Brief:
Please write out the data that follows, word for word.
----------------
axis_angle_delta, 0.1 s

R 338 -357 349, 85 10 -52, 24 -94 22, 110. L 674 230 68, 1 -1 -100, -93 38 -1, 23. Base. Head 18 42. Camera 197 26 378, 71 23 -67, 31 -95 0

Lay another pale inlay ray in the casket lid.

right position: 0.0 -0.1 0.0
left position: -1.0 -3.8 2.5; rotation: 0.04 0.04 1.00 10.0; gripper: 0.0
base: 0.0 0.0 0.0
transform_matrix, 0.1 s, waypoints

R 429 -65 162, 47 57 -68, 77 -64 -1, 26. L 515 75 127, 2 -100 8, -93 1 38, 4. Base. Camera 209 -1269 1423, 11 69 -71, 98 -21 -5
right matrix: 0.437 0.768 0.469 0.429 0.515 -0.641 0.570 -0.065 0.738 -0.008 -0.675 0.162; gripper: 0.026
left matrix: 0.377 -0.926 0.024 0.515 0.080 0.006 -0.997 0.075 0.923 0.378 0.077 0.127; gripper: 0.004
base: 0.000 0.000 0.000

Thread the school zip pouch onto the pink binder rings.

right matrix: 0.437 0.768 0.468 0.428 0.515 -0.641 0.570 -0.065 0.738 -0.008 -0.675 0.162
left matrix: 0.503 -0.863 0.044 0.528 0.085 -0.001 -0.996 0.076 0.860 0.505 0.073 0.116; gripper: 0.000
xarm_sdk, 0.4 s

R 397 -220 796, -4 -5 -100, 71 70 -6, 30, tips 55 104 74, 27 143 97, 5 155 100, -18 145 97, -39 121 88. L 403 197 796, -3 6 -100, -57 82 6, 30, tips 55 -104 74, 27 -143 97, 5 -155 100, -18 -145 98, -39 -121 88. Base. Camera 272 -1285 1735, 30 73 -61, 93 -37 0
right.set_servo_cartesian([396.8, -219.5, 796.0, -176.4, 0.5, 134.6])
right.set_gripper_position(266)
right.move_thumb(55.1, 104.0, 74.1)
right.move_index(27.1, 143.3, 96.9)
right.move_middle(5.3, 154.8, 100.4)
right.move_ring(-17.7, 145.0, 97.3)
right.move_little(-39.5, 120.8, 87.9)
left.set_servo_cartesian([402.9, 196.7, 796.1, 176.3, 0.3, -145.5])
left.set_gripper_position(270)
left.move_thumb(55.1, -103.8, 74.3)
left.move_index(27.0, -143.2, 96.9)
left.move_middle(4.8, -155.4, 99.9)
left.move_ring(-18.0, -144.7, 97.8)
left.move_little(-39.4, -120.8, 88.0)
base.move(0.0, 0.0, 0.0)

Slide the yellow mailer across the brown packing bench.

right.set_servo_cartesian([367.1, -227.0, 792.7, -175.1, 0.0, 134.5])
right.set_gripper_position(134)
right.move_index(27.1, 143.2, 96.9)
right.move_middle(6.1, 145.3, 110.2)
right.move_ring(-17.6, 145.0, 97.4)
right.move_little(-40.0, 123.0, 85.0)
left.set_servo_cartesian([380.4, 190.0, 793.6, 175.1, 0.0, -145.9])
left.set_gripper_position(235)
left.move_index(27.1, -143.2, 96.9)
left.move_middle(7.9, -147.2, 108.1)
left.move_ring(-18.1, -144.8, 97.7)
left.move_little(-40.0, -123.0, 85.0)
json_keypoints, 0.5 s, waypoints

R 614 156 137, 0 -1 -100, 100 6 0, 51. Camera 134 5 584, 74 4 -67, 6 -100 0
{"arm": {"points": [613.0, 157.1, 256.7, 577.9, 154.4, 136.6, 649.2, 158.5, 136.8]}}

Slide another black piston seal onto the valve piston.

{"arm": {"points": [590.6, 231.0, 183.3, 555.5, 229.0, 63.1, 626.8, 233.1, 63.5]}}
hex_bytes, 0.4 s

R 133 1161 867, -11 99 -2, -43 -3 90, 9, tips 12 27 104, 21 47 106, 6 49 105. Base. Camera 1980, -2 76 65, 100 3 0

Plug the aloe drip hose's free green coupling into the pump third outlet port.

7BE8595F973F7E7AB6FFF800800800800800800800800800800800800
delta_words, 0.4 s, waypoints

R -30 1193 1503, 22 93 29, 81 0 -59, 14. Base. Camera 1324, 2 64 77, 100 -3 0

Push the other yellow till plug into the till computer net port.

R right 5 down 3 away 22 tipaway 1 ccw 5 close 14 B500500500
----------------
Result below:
axis_angle_delta, 0.1 s

R 338 -357 349, 85 10 -52, 24 -94 22, 110. L 674 230 68, 1 -1 -100, -93 38 -1, 23. Base. Head 18 42. Camera 197 26 378, 71 23 -67, 31 -95 0

Lay another pale inlay ray in the casket lid.

right position: 0.0 -0.1 0.0
left position: -1.0 -3.8 2.5; rotation: 0.04 0.04 1.00 10.0; gripper: 0.0
base: 0.0 0.0 0.0
transform_matrix, 0.1 s, waypoints

R 429 -65 162, 47 57 -68, 77 -64 -1, 26. L 515 75 127, 2 -100 8, -93 1 38, 4. Base. Camera 209 -1269 1423, 11 69 -71, 98 -21 -5
right matrix: 0.437 0.768 0.469 0.429 0.515 -0.641 0.570 -0.065 0.738 -0.008 -0.675 0.162; gripper: 0.026
left matrix: 0.377 -0.926 0.024 0.515 0.080 0.006 -0.997 0.075 0.923 0.378 0.077 0.127; gripper: 0.004
base: 0.000 0.000 0.000

Thread the school zip pouch onto the pink binder rings.

right matrix: 0.437 0.768 0.468 0.428 0.515 -0.641 0.570 -0.065 0.738 -0.008 -0.675 0.162
left matrix: 0.503 -0.863 0.044 0.528 0.085 -0.001 -0.996 0.076 0.860 0.505 0.073 0.116; gripper: 0.000
xarm_sdk, 0.4 s

R 397 -220 796, -4 -5 -100, 71 70 -6, 30, tips 55 104 74, 27 143 97, 5 155 100, -18 145 97, -39 121 88. L 403 197 796, -3 6 -100, -57 82 6, 30, tips 55 -104 74, 27 -143 97, 5 -155 100, -18 -145 98, -39 -121 88. Base. Camera 272 -1285 1735, 30 73 -61, 93 -37 0
right.set_servo_cartesian([396.8, -219.5, 796.0, -176.4, 0.5, 134.6])
right.set_gripper_position(266)
right.move_thumb(55.1, 104.0, 74.1)
right.move_index(27.1, 143.3, 96.9)
right.move_middle(5.3, 154.8, 100.4)
right.move_ring(-17.7, 145.0, 97.3)
right.move_little(-39.5, 120.8, 87.9)
left.set_servo_cartesian([402.9, 196.7, 796.1, 176.3, 0.3, -145.5])
left.set_gripper_position(270)
left.move_thumb(55.1, -103.8, 74.3)
left.move_index(27.0, -143.2, 96.9)
left.move_middle(4.8, -155.4, 99.9)
left.move_ring(-18.0, -144.7, 97.8)
left.move_little(-39.4, -120.8, 88.0)
base.move(0.0, 0.0, 0.0)

Slide the yellow mailer across the brown packing bench.

right.set_servo_cartesian([367.1, -227.0, 792.7, -175.1, 0.0, 134.5])
right.set_gripper_position(134)
right.move_index(27.1, 143.2, 96.9)
right.move_middle(6.1, 145.3, 110.2)
right.move_ring(-17.6, 145.0, 97.4)
right.move_little(-40.0, 123.0, 85.0)
left.set_servo_cartesian([380.4, 190.0, 793.6, 175.1, 0.0, -145.9])
left.set_gripper_position(235)
left.move_index(27.1, -143.2, 96.9)
left.move_middle(7.9, -147.2, 108.1)
left.move_ring(-18.1, -144.8, 97.7)
left.move_little(-40.0, -123.0, 85.0)
json_keypoints, 0.5 s, waypoints

R 614 156 137, 0 -1 -100, 100 6 0, 51. Camera 134 5 584, 74 4 -67, 6 -100 0
{"arm": {"points": [613.0, 157.1, 256.7, 577.9, 154.4, 136.6, 649.2, 158.5, 136.8]}}

Slide another black piston seal onto the valve piston.

{"arm": {"points": [590.6, 231.0, 183.3, 555.5, 229.0, 63.1, 626.8, 233.1, 63.5]}}
hex_bytes, 0.4 s

R 133 1161 867, -11 99 -2, -43 -3 90, 9, tips 12 27 104, 21 47 106, 6 49 105. Base. Camera 1980, -2 76 65, 100 3 0

Plug the aloe drip hose's free green coupling into the pump third outlet port.

7BE8595F973F7E7AB6FFF800800800800800800800800800800800800
delta_words, 0.4 s, waypoints

R -30 1193 1503, 22 93 29, 81 0 -59, 14. Base. Camera 1324, 2 64 77, 100 -3 0

Push the other yellow till plug into the till computer net port.

R right 5 down 3 away 22 tipaway 1 ccw 5 close 14 B500500500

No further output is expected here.